Enfin dispensé des engagements du célibat, René peut épouser Danièle à l’église, c’était son souhait le plus cher, réalisé en novembre dernier. Une union bénie par le futur évêque de Beauvais. C’en est fini de la clandestinité. Mais il y a une contrepartie : René est, selon la formule vaguement infamante, « réduit à l’état laïc ». Néanmoins, il se sent « le même qu’avant ». Et c’est la raison de son combat : « Comment se fait-il que chez les Orientaux on puisse être à la fois prêtre et marié, et que ce soit impossible dans notre bonne et vieille Eglise latine ? » Il y a bien quelques pasteurs protestants, qui ont pris femme et qui, plus tard, se sont convertis au catholicisme. Il y a aussi, cas plus douloureux, ces prêtres, dont ignore le nombre, qui dissimulent leurs amours, ne voulant courir le risque de perdre leur ministère, et dont les albums de famille sont désespérément vides. « L’un d’eux, raconte René, m’a écrit pour me dire  vous ne pouvez pas faire quelque chose pour moi ? J’ai une compagne et trois mômes ». Le plus souvent, la hiérarchie finit par avoir vent de ces doubles vies, mais ferme les yeux : « prêtres avec amies », le sujet est tabou. Un « silence organisé » que dénonce l’organisation « Plein Jour », association de femmes « en lutte pour l’abolition de la règle du célibat des prêtres ».

« J’ose parler »

Prêtre et fier de l’être, quoique n’exerçant plus, René, lui, ne se cache pas.

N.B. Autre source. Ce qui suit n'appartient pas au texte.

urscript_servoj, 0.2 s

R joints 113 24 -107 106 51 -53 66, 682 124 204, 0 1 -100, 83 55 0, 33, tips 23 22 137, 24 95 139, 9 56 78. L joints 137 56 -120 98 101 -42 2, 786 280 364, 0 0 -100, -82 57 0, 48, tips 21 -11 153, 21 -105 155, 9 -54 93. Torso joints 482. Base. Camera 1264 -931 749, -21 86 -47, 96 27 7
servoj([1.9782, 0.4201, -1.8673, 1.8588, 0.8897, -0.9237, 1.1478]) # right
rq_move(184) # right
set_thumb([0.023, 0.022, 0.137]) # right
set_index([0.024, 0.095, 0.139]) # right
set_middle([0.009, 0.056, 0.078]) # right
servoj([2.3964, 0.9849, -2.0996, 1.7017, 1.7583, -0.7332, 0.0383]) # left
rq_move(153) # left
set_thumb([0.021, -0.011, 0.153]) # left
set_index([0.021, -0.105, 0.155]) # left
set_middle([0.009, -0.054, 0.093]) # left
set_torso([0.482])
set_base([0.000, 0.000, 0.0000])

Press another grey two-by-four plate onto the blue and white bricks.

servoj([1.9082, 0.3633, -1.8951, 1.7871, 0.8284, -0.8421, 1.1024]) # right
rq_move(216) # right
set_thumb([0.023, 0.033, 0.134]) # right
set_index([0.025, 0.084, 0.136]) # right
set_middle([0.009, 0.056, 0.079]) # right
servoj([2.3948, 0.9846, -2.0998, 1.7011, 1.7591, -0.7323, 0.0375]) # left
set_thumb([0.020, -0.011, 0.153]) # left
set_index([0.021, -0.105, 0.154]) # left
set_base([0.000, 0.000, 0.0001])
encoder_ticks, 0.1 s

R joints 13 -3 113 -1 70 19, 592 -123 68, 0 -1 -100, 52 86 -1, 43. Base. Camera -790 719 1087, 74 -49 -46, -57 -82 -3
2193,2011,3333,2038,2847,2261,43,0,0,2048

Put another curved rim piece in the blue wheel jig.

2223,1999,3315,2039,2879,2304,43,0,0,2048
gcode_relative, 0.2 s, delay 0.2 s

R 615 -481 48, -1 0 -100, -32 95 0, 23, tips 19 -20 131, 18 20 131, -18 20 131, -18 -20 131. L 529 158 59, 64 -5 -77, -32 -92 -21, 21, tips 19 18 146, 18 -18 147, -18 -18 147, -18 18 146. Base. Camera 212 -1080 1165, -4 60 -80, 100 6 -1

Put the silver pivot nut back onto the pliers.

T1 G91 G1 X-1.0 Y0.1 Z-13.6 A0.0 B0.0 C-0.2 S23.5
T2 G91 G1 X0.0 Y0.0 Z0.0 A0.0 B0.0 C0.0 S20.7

Certains lui ont suggéré : « Quittez ce  »Moloch institutionnel », vous n’y changerez jamais rien ! » Or il veut justement « rester dans l’institution pour la réformer » : « Ce que j’attends pour moi ? Quelque chose de simple, pouvoir célébrer la messe dans une petite communauté, des personnes âgées, des jeunes, peu importe. Ce n’est pas une revendication exorbitante ! » Il a un argument, a priori imparable : « Il n’y a pas assez de prêtres. Alors, pourquoi refuse-t-on l’aide de gens comme moi ? L’Eglise est-elle vraiment fidèle à sa mission de prêcher l’Evangile à tous ? C’est cela, mon message. Mais  »ces gens-là » ont une position qu’ils veulent défendre coûte que coûte. Les prêtres mariés, on les oblige à disparaître, ils n’ont pas droit à la parole. Moi, j’ose parler, sans amertume et sans haine ».

Voilà pourquoi le témoignage de René Gantier, s’intitule « Confessions d’un prêtre marié » : « Confessions avec un « s », confession de ma faute mais aussi confession du fait que je suis toujours chrétien ».

« Confessions d’un prêtre marié », aux éditions Saint Augustin.